Hawley, a Republican, pledged on July 26 that he would “vote only for those Supreme Court nominees who have explicitly acknowledged that Roe v. Wade is wrongly decided.” He would not accept their private assurances, but he would demand they produce a record showing their belief that the landmark 1973 abortion-rights decision was legally wrong when it was decided. While there are hints in Barrett’s record that she would impose some limits on abortion rights, she has not indicated an intent to overturn the Roe decision.

Speaking at Jacksonville University in 2016, Barrett said, “I don’t think … Roe’s core holding that … women have a right to an abortion, I don’t think would change.” She indicated the Supreme Court would nibble at Roe’s edges, such as “very late-term abortions” and “how many restrictions can be put on clinics.” That’s hardly the full-throated denunciation that Hawley demanded. Rather than honoring his strict pledge, he now says Barrett will have his vote. So much for political pledges.

Barrett has spoken on another issue of great interest to Missouri voters. She has criticized Chief Justice John Roberts’ opinion upholding Obamacare, claiming Roberts “pushed the Affordable Care Act beyond its plausible meaning to save the statute.” The constitutionality of Obamacare will be argued before the Supreme Court on Nov. 10, just a week after the election.

What is at stake in that case? The Affordable Care Act prohibits insurance companies from discriminating against people with preexisting medical conditions. It provides subsidies to lower the insurance premiums of millions of Americans, allows kids to stay on their parents’ insurance until age 26, closes the doughnut hole for drugs under Medicare, and expands Medicaid coverage to millions of low-income people. All of those provisions and many more are at stake in the Supreme Court case.

There is currently a 4-4 court split on the law’s constitutionality. Four of the justices, including the two appointed by Donald Trump, Neil Gorsuch and Brett Kavanaugh, are hostile to Obamacare. The other four, including Roberts, have supported it. If Barrett is confirmed and participates in the case, she would likely tip the balance, dooming Obamacare. That is the exact result Hawley sought as Missouri’s attorney general when he helped to initiate the pending lawsuit that is now pending before the high court. During his 2018 Senate campaign, Hawley claimed he was all for protecting people with preexisting conditions. However, his lawsuit is likely to be the death of their protection.

If Trump’s justices kill the Affordable Care Act, about 20 million Americans would lose their health coverage. Everyone with a preexisting medical condition would be at the tender mercies of insurance companies as to whether they can get coverage or how much extra they would have to pay for it, and millions of low-income folks may become ineligible for Medicaid. The benefits available under insurance policies would dwindle. The entire medical system would be thrown into turmoil, and the economy with it.

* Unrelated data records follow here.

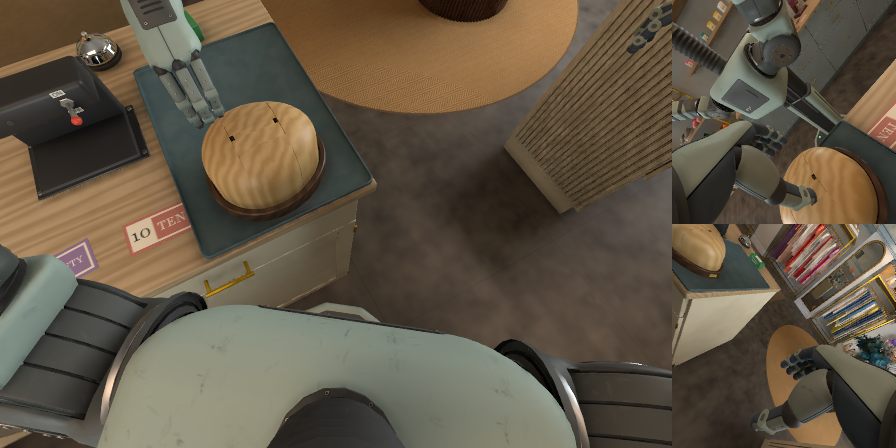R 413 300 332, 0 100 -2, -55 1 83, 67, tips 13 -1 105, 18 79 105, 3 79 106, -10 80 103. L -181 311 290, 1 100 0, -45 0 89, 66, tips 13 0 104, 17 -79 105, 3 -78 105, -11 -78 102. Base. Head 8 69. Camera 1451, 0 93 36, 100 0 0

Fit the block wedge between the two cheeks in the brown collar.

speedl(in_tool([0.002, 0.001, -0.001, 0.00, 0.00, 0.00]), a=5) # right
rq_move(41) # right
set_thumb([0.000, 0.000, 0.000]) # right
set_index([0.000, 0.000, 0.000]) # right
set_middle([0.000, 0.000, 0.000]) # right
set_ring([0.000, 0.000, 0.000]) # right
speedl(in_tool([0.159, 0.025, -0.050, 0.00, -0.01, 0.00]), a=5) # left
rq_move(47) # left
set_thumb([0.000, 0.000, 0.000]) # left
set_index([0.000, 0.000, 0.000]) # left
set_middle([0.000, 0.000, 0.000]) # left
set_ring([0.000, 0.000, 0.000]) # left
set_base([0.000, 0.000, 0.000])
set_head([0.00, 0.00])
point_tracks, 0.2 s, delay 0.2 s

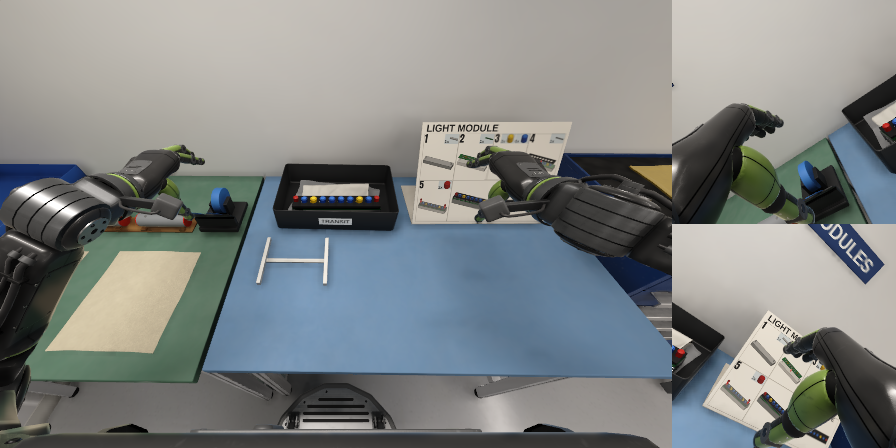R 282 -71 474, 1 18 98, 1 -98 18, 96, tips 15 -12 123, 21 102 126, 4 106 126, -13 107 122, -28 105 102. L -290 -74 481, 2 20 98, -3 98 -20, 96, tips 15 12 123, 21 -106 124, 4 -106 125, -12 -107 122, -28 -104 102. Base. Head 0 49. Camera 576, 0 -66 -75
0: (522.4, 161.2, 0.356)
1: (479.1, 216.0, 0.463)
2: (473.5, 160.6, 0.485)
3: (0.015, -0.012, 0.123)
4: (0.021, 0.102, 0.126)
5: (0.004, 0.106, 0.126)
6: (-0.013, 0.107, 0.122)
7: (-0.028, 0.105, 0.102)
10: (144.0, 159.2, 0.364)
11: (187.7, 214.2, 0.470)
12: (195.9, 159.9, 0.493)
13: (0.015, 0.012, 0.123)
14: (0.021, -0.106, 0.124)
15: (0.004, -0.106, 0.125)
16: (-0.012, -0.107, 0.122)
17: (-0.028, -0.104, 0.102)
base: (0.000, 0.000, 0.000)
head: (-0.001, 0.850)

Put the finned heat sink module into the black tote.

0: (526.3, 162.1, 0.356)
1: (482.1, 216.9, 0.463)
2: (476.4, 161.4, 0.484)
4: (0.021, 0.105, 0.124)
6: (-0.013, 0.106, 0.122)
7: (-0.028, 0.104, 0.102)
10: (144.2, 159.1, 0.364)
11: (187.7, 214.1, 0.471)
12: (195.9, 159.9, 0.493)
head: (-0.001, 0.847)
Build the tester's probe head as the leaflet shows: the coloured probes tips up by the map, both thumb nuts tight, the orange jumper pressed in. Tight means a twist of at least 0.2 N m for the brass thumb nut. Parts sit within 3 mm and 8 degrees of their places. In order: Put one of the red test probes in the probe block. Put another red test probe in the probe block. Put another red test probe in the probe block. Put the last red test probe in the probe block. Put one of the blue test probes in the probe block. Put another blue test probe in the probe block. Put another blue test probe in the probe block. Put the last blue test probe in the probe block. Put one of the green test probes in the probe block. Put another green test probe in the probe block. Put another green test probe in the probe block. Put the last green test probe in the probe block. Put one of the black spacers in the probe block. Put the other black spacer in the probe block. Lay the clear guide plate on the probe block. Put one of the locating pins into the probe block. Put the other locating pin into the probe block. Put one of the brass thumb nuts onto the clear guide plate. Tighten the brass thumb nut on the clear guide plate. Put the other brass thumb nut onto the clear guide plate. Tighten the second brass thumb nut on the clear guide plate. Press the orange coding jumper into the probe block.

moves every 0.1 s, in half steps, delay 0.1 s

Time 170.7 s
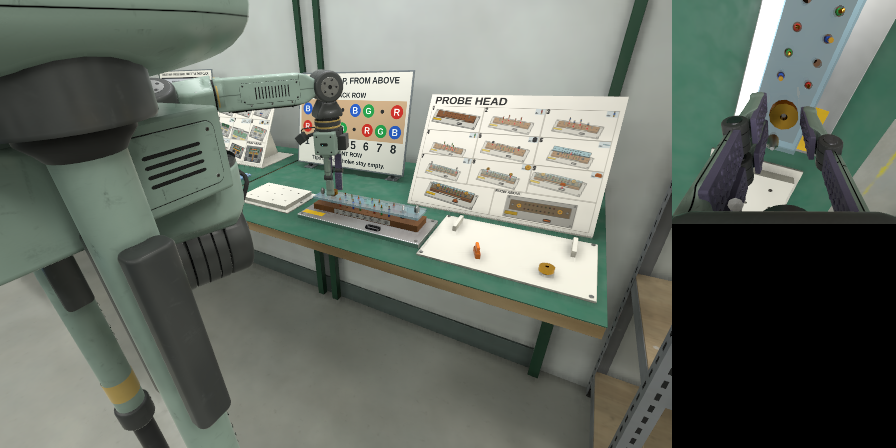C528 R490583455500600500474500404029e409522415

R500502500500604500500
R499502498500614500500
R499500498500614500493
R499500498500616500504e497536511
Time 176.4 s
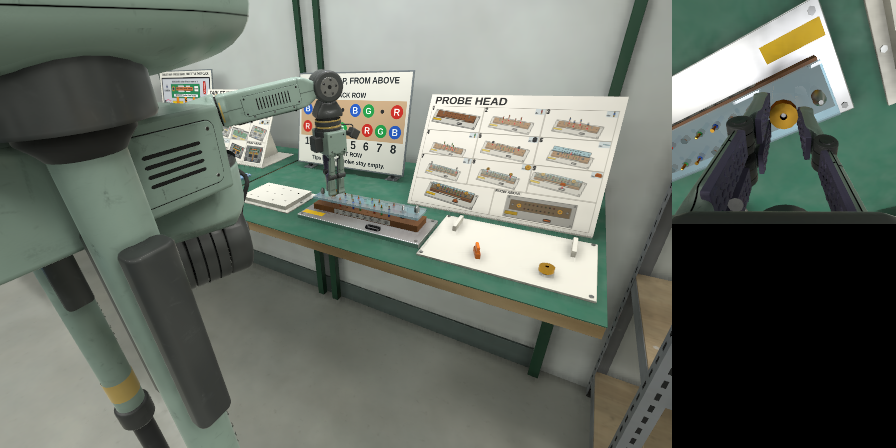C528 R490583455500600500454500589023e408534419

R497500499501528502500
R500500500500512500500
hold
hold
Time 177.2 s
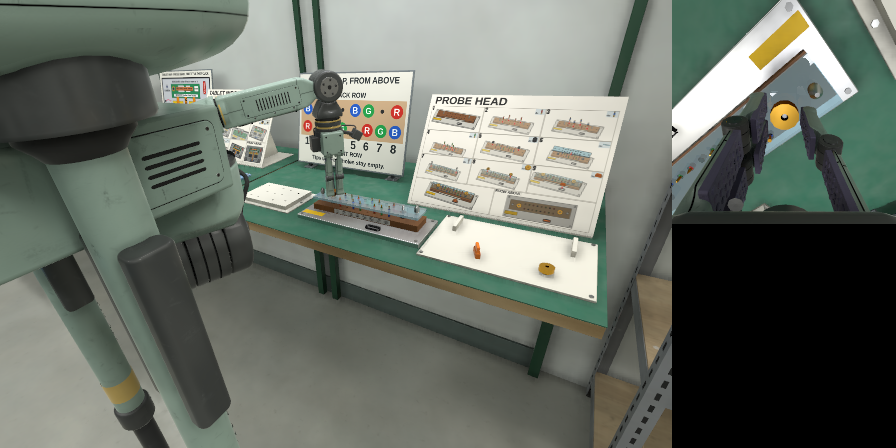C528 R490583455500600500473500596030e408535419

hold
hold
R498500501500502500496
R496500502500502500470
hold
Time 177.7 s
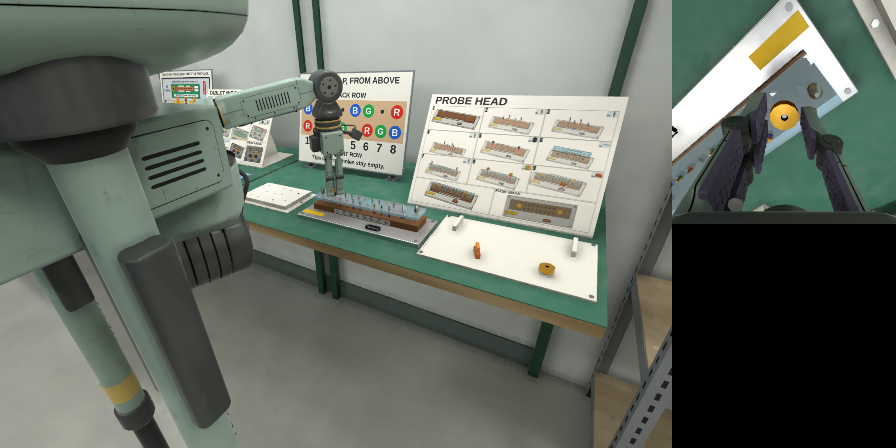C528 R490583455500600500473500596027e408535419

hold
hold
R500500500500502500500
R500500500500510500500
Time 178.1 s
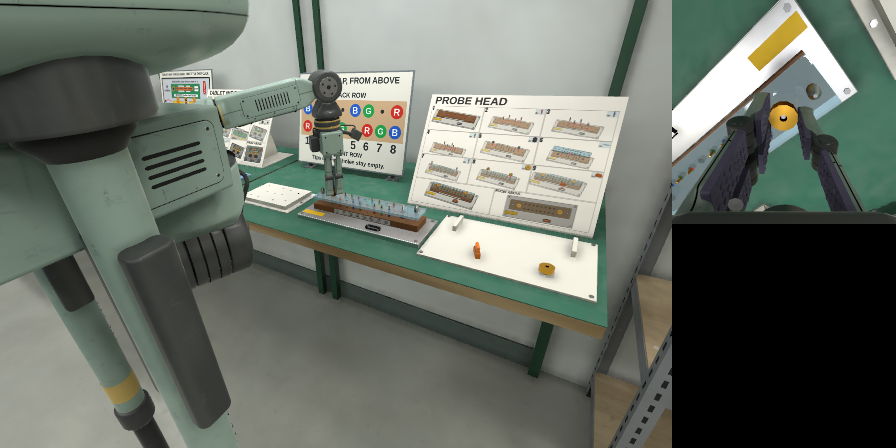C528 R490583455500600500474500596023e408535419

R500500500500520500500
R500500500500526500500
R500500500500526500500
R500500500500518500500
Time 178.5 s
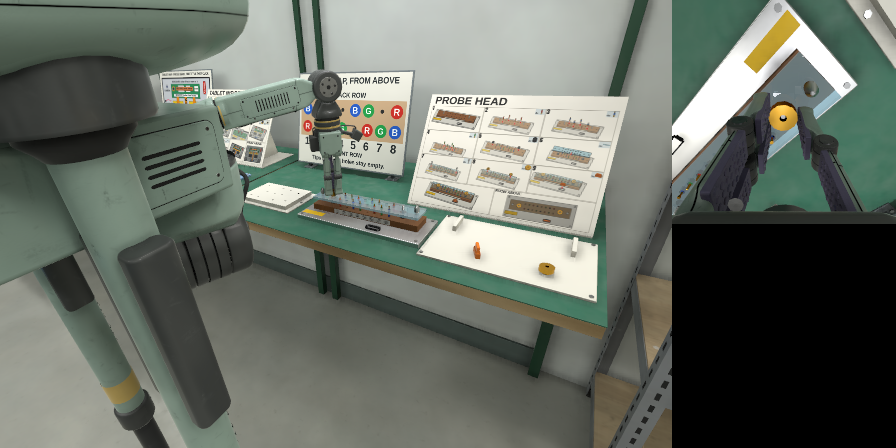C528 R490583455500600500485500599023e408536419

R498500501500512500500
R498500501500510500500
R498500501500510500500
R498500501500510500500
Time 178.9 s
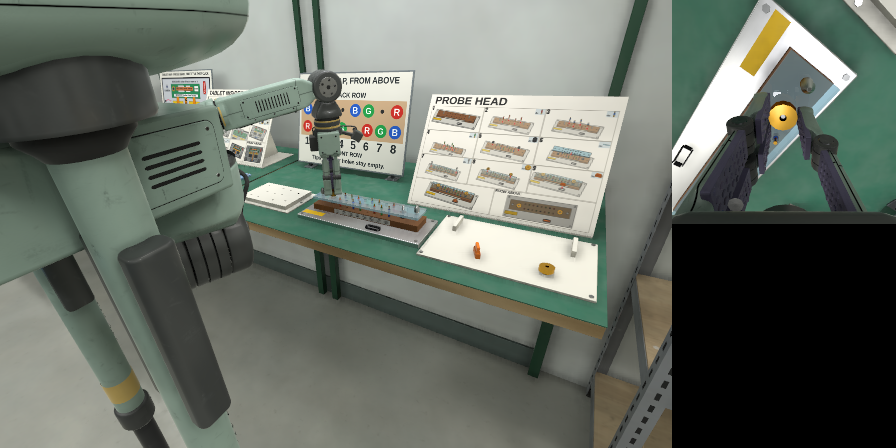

Substantial effects would be felt in Missouri. In addition to depriving well over a million Missourians of protection for their preexisting conditions, 166,000 Missourians would lose their Obamacare subsidies, and the 230,000 who became eligible for Medicaid coverage as a result of this year’s Medicaid expansion vote would see their hope of medical care disappear.

Hawley created both of these problems for himself. Even though Barrett does not cross the high bar he set for his confirmation vote, she now seems to have it. And if he does vote to confirm, he would likely be voting to kill the preexisting-condition protection people have had during the last 10 years under Obamacare. The instrument that would eliminate that protection is the lawsuit Hawley filed during his attorney general days — an interesting twist of fate.

Jim Jones is a Vietnam combat veteran, former Republican Idaho attorney general and retired Idaho Supreme Court Justice.